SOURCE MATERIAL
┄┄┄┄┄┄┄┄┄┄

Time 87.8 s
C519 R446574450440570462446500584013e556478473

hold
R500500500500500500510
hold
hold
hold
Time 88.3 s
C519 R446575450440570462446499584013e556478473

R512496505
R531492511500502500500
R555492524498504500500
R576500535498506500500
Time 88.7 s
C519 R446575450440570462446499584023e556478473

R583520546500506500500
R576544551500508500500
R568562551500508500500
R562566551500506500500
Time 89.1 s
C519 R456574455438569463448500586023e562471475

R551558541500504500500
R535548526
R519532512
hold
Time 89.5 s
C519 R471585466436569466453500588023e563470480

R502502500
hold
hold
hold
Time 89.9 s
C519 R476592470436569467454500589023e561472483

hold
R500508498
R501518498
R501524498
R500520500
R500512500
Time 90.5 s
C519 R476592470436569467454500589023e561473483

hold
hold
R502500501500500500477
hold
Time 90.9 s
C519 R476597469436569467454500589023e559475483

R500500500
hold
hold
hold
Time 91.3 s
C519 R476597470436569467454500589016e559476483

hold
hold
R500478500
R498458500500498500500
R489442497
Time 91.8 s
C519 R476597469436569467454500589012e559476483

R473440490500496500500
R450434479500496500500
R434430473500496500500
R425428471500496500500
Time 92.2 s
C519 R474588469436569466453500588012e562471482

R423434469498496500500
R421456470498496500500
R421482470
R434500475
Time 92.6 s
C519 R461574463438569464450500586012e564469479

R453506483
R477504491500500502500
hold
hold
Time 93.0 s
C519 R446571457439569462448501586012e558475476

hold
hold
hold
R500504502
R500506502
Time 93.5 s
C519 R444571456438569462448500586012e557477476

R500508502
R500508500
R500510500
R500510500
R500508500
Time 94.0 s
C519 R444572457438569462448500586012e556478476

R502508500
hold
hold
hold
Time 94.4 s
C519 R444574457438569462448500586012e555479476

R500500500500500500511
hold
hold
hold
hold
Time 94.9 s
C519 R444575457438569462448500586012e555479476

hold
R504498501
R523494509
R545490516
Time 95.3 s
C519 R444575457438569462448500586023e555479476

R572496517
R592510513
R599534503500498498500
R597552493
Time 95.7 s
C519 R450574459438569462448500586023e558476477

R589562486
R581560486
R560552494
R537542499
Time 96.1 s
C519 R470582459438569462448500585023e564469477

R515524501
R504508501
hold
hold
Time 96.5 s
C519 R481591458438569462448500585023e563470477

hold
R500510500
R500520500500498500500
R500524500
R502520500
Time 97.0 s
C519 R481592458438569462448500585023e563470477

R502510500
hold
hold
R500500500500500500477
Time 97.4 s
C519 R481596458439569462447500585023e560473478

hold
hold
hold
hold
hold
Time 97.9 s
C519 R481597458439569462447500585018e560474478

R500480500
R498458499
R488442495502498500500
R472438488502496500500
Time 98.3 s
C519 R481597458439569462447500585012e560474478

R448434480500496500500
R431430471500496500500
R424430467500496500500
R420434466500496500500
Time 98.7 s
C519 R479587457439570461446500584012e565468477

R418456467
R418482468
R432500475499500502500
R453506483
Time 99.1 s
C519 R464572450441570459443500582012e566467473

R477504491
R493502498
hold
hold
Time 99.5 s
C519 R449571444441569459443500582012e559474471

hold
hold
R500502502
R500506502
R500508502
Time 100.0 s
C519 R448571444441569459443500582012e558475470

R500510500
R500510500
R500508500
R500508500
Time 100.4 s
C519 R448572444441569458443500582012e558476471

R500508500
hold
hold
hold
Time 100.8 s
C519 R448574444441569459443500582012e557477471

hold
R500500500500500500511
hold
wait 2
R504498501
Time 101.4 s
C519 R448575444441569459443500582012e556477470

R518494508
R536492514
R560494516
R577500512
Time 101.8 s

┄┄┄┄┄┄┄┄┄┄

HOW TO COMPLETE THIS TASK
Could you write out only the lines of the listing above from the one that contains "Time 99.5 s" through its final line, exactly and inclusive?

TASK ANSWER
Time 99.5 s
C519 R449571444441569459443500582012e559474471

hold
hold
R500502502
R500506502
R500508502
Time 100.0 s
C519 R448571444441569459443500582012e558475470

R500510500
R500510500
R500508500
R500508500
Time 100.4 s
C519 R448572444441569458443500582012e558476471

R500508500
hold
hold
hold
Time 100.8 s
C519 R448574444441569459443500582012e557477471

hold
R500500500500500500511
hold
wait 2
R504498501
Time 101.4 s
C519 R448575444441569459443500582012e556477470

R518494508
R536492514
R560494516
R577500512
Time 101.8 s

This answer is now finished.